The impact on the federal deficit will be even easier to game. After all, any administration that could with a straight face claim that Obamacare will reduce the federal deficit could claim that the moon is made of green cheese -- or that a state's plan is worse for the federal budget than PPACA is. And any Democrat administration will do just that if a state's plan poses a perceived threat to the federal government's involvement in health insurance. Obamacare is, after all, more about power and vote-buying than about a quality health care system for our nation.

PPACA's wishful thinking about "affordable" and "comprehensive" insurance is based on massive government subsidies and the cynically rosy assumptions typical of the Obama administration. (Who can forget that if we passed the "stimulus," unemployment would stay below 8%?) No state can afford similar subsidies which will be needed to provide insurance covering every ailment under the sun, every pre-existing condition, and almost every person in the state. In other words, no state will be able to meet the waiver provisions while also keeping health insurance as "affordable" as PPACA because states can't redistribute income on the scale that the federal government does to mask the true price increases.

Therefore, any state plan designed to meet the coverage requirements will inevitably rely on federal subsidies. Health care bureaucrats in HHS and in the Center for Medicare and Medicaid Services (CMS) will then create their newest Orwellian calculation proving that the state's plan will increase the federal budget deficit and the waiver will be denied.

Even in the imaginary situation where a workable state plan could be devised, an objective review of which would show it to meet all the waiver requirements, a Democrat analysis will use wildly different assumptions to reach a different conclusion. Remember, this is the party that says the "stimulus" has "created or saved" three million jobs and wonders what the definition of "is" is.

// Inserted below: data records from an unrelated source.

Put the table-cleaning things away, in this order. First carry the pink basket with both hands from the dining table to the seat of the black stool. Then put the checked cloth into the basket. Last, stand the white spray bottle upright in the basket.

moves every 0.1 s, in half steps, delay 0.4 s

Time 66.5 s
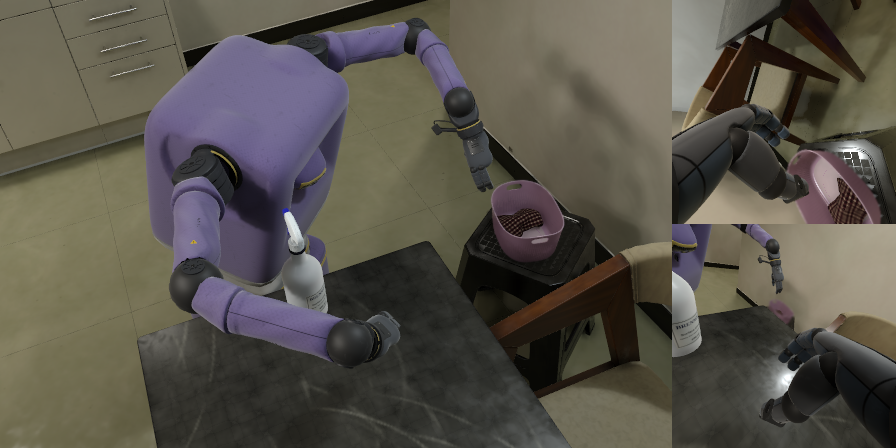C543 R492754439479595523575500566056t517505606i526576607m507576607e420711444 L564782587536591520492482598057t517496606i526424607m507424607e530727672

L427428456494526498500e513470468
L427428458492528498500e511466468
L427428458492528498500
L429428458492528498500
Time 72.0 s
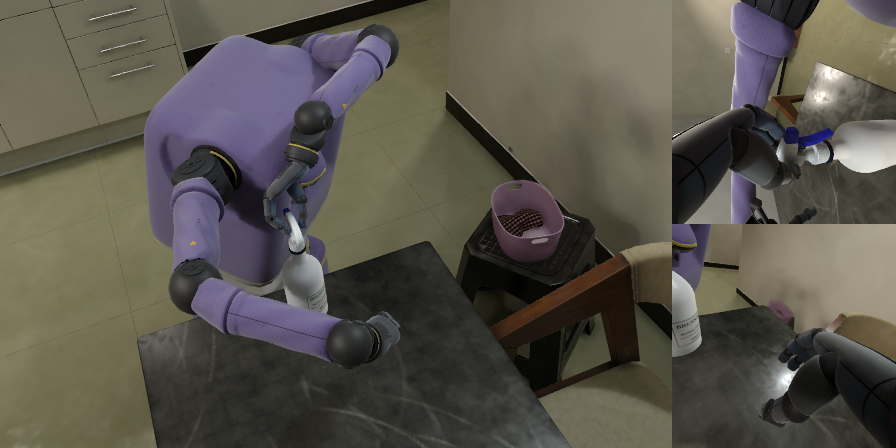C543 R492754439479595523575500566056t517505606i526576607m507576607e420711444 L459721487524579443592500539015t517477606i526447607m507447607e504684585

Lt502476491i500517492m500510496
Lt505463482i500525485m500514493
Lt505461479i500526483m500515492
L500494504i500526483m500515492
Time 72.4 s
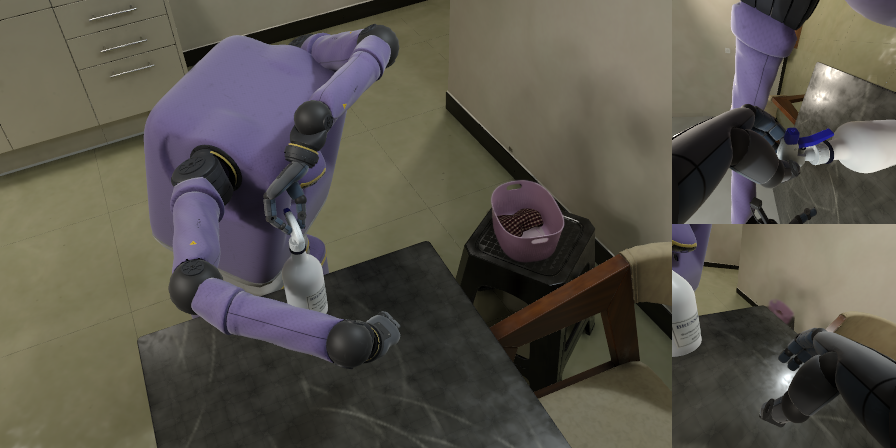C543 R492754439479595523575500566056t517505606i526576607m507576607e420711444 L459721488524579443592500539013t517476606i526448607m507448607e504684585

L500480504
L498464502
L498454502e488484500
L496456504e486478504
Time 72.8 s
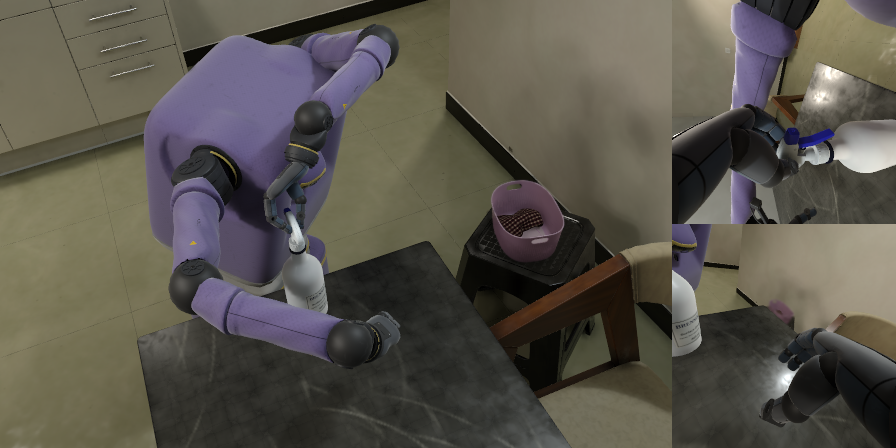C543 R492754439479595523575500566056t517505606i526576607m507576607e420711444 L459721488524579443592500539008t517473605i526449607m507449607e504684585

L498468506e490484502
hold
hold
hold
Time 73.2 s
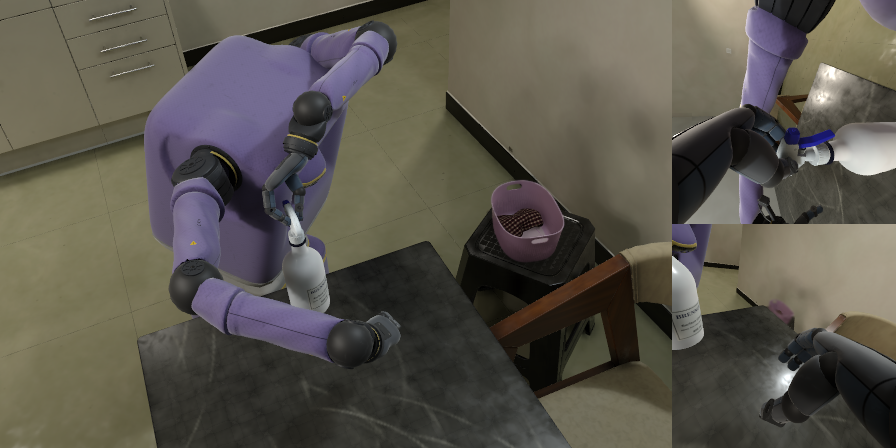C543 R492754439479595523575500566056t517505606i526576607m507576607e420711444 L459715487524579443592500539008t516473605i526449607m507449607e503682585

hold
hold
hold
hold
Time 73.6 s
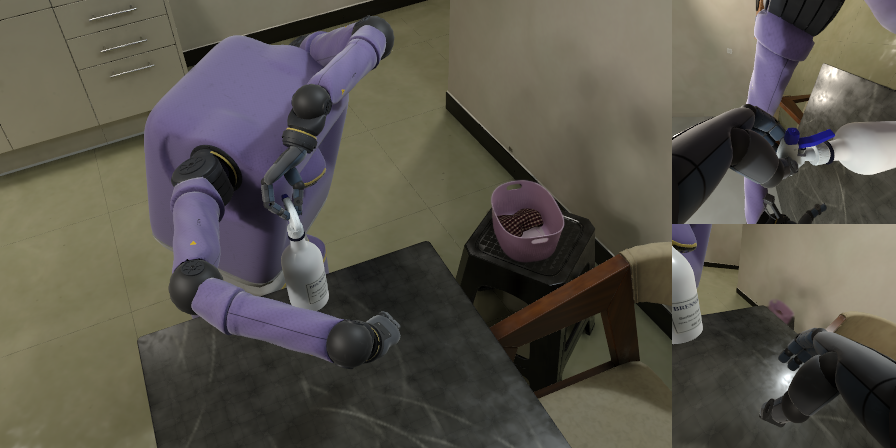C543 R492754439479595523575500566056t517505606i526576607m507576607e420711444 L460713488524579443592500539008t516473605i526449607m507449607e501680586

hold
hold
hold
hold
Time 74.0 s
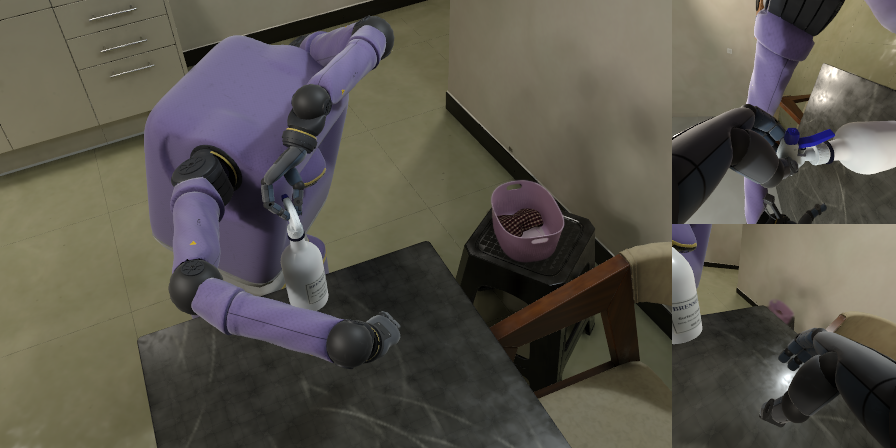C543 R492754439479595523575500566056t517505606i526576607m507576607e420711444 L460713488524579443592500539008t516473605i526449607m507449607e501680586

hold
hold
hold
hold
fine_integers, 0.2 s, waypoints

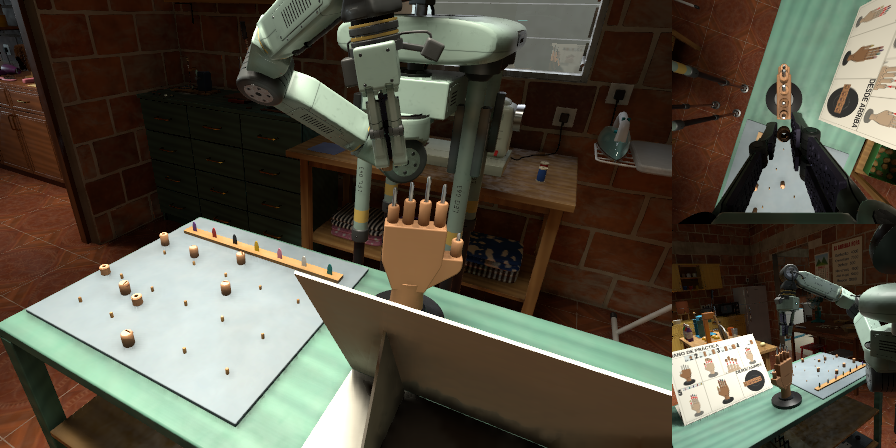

The provisions of the waiver plan -- a plan originally introduced by Senators Ron Wyden (D-OR) and Scott Brown (R-MA) -- are the health care equivalent of whack-a-mole. Every time a state tries to meet one of the requirements, they'll find the federal government -- at least if a Democrat is in the White House -- popping up their pointy little bureaucrat heads and saying "Sorry, you don't meet this other requirement."

As Senator Orrin Hatch (R-UT) said in an interview on PBS, "Don't think that those waivers mean anything; they really don't… The reason they're not going to work is that they pound all this stuff on top of the states run by nothing else but the almighty federal government. And I know what's going to happen: If President Obama is re-elected, within a couple of years he's going to throw his hands in the air and say 'this isn't working, we must go to a single payer system,' in other words… socialized medicine." (For those who still have any doubt as to the leanings of even the best-mannered "mainstream" talking heads, one can hear a muffled chuckle from PBS's Judy Woodruff as Hatch is speaking.)

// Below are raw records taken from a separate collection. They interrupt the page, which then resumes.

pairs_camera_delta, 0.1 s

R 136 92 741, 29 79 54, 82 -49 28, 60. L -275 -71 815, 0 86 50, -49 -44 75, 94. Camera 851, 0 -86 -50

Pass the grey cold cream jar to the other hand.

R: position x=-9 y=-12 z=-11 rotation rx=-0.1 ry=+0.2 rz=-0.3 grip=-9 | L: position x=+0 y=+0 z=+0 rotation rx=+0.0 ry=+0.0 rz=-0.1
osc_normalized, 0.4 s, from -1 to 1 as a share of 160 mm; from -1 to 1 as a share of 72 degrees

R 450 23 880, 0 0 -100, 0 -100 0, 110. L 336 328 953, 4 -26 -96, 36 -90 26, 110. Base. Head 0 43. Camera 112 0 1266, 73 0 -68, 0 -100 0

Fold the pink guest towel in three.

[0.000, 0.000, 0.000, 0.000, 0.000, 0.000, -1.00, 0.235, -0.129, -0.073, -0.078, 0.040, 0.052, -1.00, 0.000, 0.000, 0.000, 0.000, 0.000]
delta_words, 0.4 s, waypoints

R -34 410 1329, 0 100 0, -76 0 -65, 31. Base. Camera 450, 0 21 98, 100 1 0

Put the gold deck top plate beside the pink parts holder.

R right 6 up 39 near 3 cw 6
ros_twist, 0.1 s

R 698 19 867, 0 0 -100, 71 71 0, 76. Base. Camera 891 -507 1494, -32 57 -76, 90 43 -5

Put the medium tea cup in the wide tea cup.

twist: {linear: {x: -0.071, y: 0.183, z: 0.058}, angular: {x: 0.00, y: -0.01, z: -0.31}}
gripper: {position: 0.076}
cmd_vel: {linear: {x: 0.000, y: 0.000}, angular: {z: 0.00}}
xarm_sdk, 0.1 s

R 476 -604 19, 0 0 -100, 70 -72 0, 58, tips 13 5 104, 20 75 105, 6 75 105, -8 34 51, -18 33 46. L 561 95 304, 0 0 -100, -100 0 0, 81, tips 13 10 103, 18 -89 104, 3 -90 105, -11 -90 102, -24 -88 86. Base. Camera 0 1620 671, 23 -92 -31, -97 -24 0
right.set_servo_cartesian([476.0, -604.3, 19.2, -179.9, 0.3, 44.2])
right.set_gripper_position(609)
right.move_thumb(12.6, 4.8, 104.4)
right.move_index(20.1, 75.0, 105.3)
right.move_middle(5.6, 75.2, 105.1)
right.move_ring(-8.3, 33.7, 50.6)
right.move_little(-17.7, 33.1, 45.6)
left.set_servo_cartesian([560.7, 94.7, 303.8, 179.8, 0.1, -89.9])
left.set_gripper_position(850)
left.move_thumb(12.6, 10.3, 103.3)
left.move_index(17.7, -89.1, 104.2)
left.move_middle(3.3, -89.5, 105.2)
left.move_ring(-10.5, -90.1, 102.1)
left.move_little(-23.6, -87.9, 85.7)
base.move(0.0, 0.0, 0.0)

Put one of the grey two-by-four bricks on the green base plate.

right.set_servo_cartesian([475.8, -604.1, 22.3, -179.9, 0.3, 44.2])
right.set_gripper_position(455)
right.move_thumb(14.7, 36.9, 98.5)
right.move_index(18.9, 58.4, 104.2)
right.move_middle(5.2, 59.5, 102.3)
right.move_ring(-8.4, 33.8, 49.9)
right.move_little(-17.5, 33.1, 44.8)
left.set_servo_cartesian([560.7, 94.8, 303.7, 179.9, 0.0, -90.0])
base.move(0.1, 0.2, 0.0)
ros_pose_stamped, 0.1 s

The left's future rhetorical tactics are already on display with Mrs. Sebelius saying that Senator Hatch's skepticism about the waiver plan is because Hatch "clearly has some objection to covering all Americans…"

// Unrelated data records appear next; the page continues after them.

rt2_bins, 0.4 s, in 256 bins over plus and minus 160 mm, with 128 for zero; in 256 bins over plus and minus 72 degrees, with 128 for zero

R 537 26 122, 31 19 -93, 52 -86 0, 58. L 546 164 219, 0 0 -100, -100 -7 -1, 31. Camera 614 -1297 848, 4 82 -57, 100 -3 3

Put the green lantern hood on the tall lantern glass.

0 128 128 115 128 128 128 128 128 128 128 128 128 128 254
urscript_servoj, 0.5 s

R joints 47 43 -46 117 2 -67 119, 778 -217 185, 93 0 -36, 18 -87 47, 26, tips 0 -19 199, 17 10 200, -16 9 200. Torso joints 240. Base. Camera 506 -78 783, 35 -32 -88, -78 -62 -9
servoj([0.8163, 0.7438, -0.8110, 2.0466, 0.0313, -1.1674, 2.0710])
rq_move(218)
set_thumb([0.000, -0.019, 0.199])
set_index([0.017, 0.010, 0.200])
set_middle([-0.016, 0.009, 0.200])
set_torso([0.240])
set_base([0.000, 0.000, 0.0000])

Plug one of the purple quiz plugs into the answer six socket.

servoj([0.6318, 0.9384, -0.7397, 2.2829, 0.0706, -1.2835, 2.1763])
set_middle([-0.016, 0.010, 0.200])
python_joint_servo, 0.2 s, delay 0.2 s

So when Barack Obama tells the nation's governors "Go ahead, take that route," it's the political equivalent of "Please, Br'er Republican, don't throw me into that briar patch!" After all, would Obama really support letting whole states opt out of his dream of socialized health insurance? Republicans will be making a fatal political and fiscal error by even dipping their toes into the poisoned well of Obama's faux-offer of state waivers from Obamacare.